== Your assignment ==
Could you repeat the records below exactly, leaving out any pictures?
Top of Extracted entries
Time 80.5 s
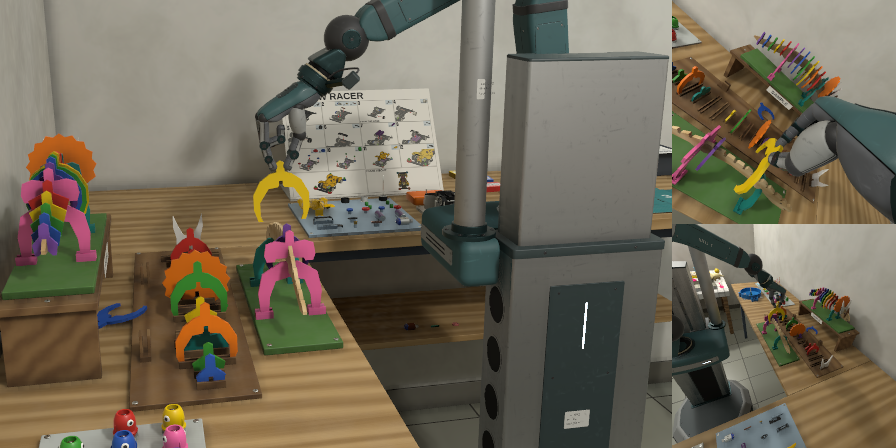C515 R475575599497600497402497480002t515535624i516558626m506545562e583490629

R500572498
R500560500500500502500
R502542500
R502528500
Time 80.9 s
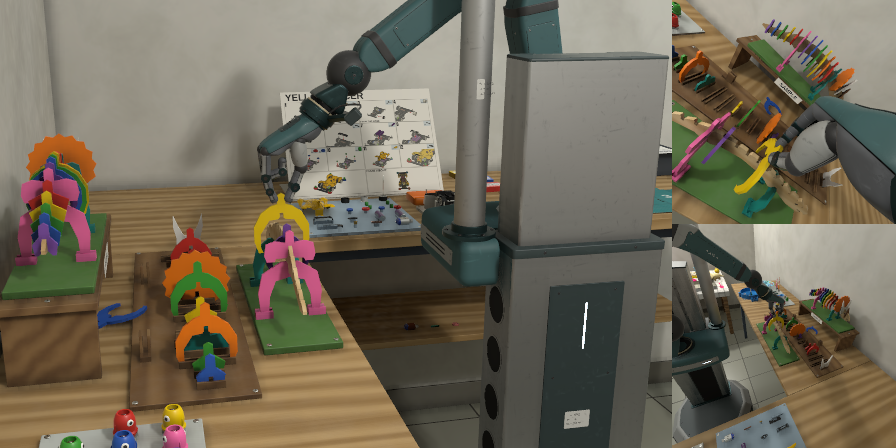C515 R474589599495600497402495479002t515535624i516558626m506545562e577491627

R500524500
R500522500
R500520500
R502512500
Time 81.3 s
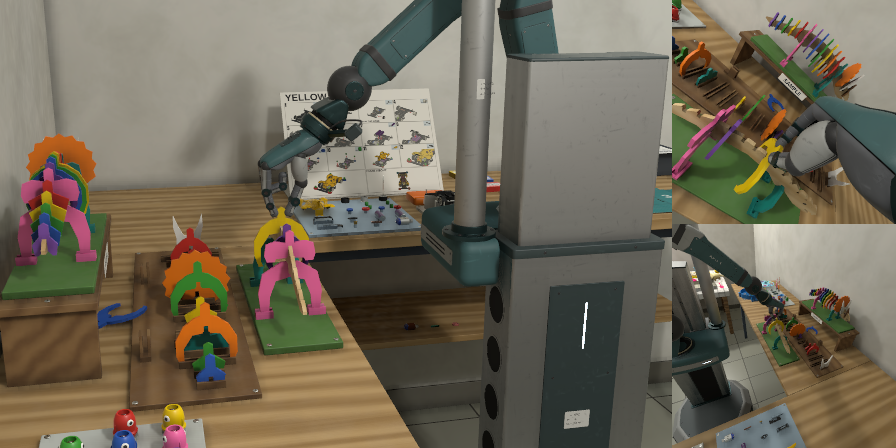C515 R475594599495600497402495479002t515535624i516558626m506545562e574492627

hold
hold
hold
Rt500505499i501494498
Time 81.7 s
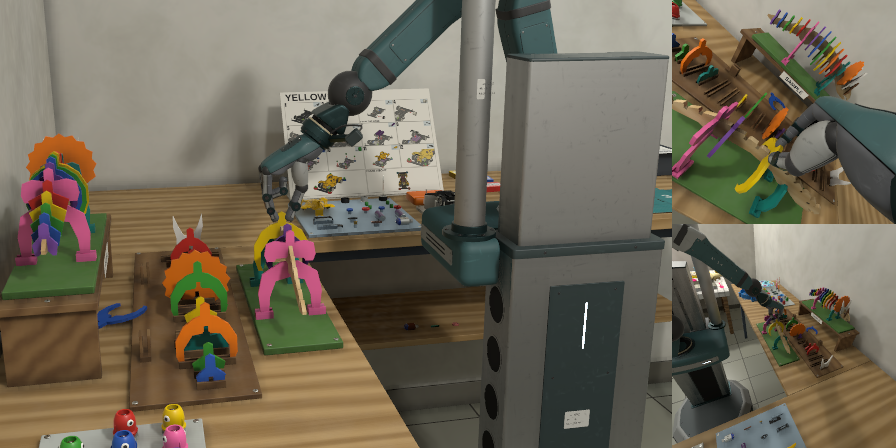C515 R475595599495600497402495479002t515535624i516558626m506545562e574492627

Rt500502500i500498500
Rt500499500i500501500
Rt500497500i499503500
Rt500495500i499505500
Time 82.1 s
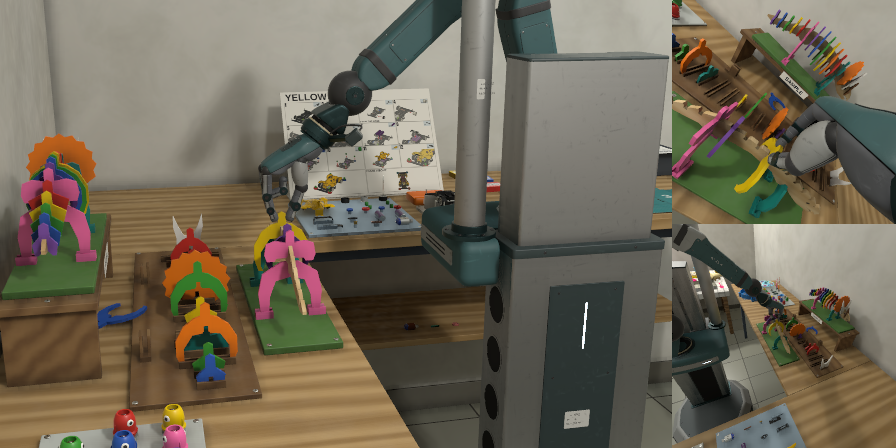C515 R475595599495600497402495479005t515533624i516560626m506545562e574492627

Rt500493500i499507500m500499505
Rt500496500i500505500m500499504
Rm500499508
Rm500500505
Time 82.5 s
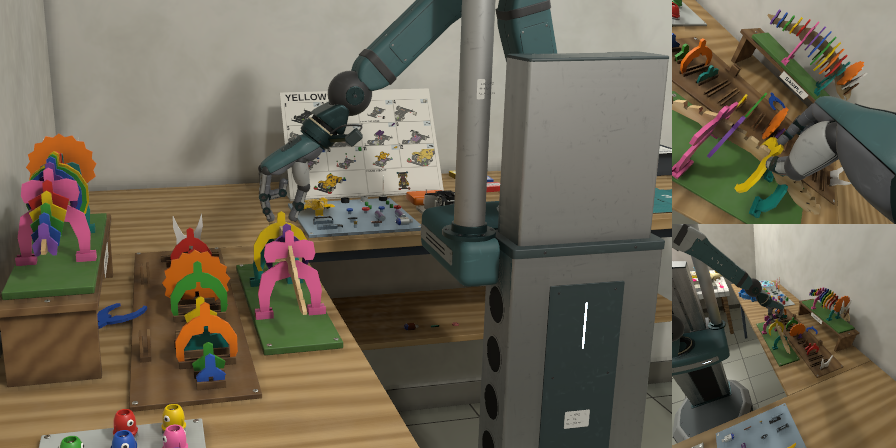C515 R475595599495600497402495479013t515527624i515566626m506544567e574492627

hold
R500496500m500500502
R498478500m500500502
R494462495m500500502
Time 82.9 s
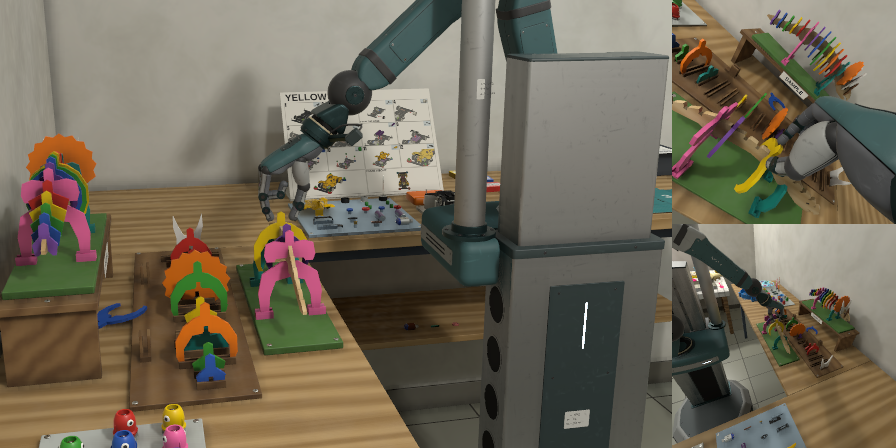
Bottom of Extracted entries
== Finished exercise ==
Time 80.5 s
C515 R475575599497600497402497480002t515535624i516558626m506545562e583490629

R500572498
R500560500500500502500
R502542500
R502528500
Time 80.9 s
C515 R474589599495600497402495479002t515535624i516558626m506545562e577491627

R500524500
R500522500
R500520500
R502512500
Time 81.3 s
C515 R475594599495600497402495479002t515535624i516558626m506545562e574492627

hold
hold
hold
Rt500505499i501494498
Time 81.7 s
C515 R475595599495600497402495479002t515535624i516558626m506545562e574492627

Rt500502500i500498500
Rt500499500i500501500
Rt500497500i499503500
Rt500495500i499505500
Time 82.1 s
C515 R475595599495600497402495479005t515533624i516560626m506545562e574492627

Rt500493500i499507500m500499505
Rt500496500i500505500m500499504
Rm500499508
Rm500500505
Time 82.5 s
C515 R475595599495600497402495479013t515527624i515566626m506544567e574492627

hold
R500496500m500500502
R498478500m500500502
R494462495m500500502
Time 82.9 s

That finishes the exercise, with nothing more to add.